Code from Interval.java:
See the whole file.

/** Quiz: Anyone can come up with a JUnit test to generate
 * {@link NullPointerException} directly from the code of 
 * the <code>Interval</code> class?
 *
 * @author Jaroslav Tulach <jaroslav.tulach@apidesign.org>
 */
public final class Interval {
    private final Date from, to;
 
    /** Constructs interval between two dates.
     * 
     * @param from the 'sooner' date
     * @param to the 'later' date
     * @throws IllegalArgumentException 
     *      if <code>from</code> is not less then <code>to</code>
     */
    public Interval(Date from, Date to) {
        if (from == null) {
            throw new IllegalArgumentException("'from' cannot be null!");
        }
        if (to == null) {
            throw new IllegalArgumentException("'to' cannot be null!");
        }
        // shield us from Date's mutability
        this.from = (Date) from.clone();
        this.to = (Date)to.clone();
        if (from.compareTo(to) >= 0) {
            throw new IllegalArgumentException(
                "'from' must be lower than 'to'!"
            );
        }
    }
 
    /** The length of the interval in milliseconds 
     * 
     * @return amount of milliseconds between 'from' and 'to' dates.
     */
    public long getLength() {
        return to.getTime() - from.getTime();
    }
}
 

I tried to follow all the good advices of TheAPIBook. I made the class final, I check for wrong arguments. My internal state is immutable. I guard myself against mutability of Date. Is it really bullet proof code?

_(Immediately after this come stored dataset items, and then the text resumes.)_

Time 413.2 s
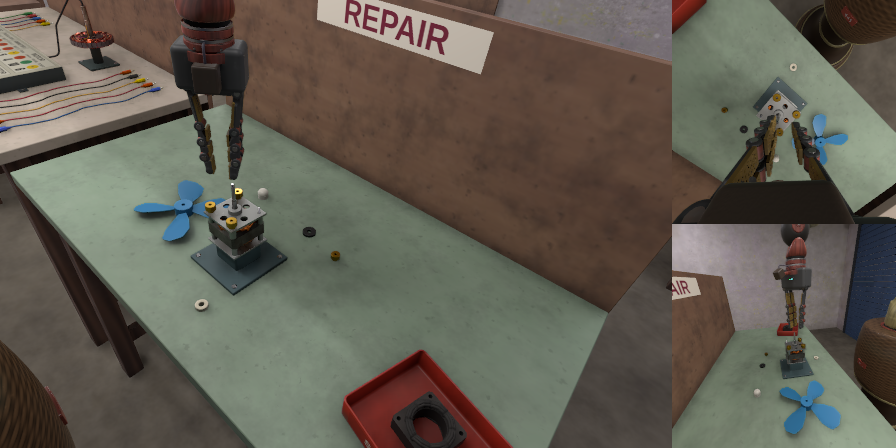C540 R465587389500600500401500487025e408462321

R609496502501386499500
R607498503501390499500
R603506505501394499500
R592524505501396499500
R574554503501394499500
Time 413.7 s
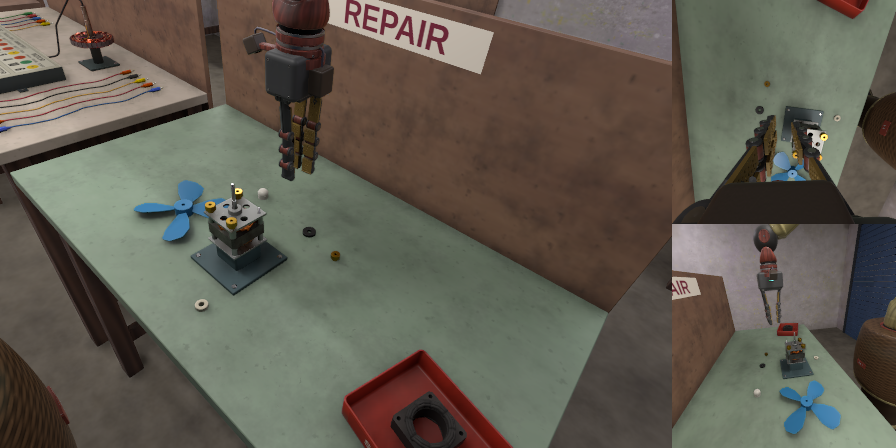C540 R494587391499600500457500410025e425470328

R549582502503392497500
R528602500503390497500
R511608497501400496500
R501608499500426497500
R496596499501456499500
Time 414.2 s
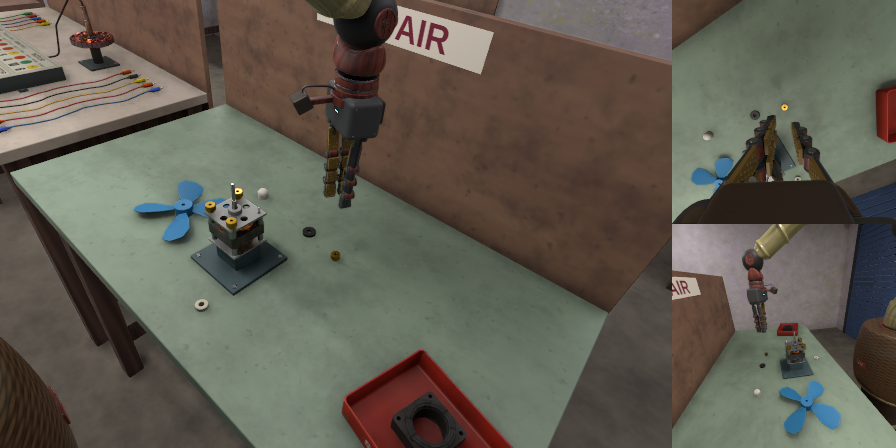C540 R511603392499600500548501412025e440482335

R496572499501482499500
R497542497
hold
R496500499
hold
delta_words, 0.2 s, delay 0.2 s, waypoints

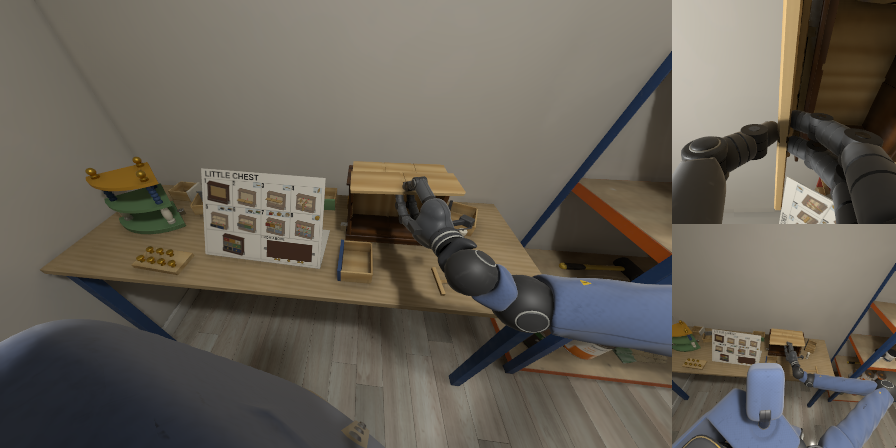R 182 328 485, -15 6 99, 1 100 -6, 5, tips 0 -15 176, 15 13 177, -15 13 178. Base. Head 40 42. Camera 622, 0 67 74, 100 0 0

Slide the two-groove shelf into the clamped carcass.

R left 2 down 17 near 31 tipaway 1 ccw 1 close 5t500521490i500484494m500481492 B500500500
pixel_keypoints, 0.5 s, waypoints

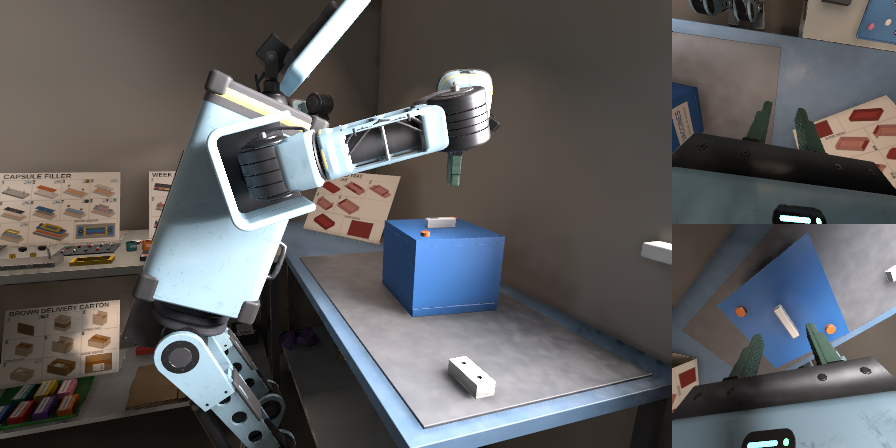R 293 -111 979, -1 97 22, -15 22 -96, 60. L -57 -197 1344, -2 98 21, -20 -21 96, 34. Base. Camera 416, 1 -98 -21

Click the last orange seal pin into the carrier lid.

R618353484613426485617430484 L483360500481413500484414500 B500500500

Indeed it is not. As about five people during my Paradoxes talk in Ostrava found out (and as few of you commented online), one can subclass Date and override clone method to return null:

Code from ExploitTest.java:
See the whole file.

private static class HackedDate extends Date {
    public HackedDate() {
    }
 
    public HackedDate(long date) {
        super(date);
    }
 
    @Override
    public Object clone() {
        return null;
    }
}
 

This is an interesting way to break many solid APIs. The trick has been invented by the HP guys when they played their HPAPIFest09. I am glad Ostrava discovered the magic as well.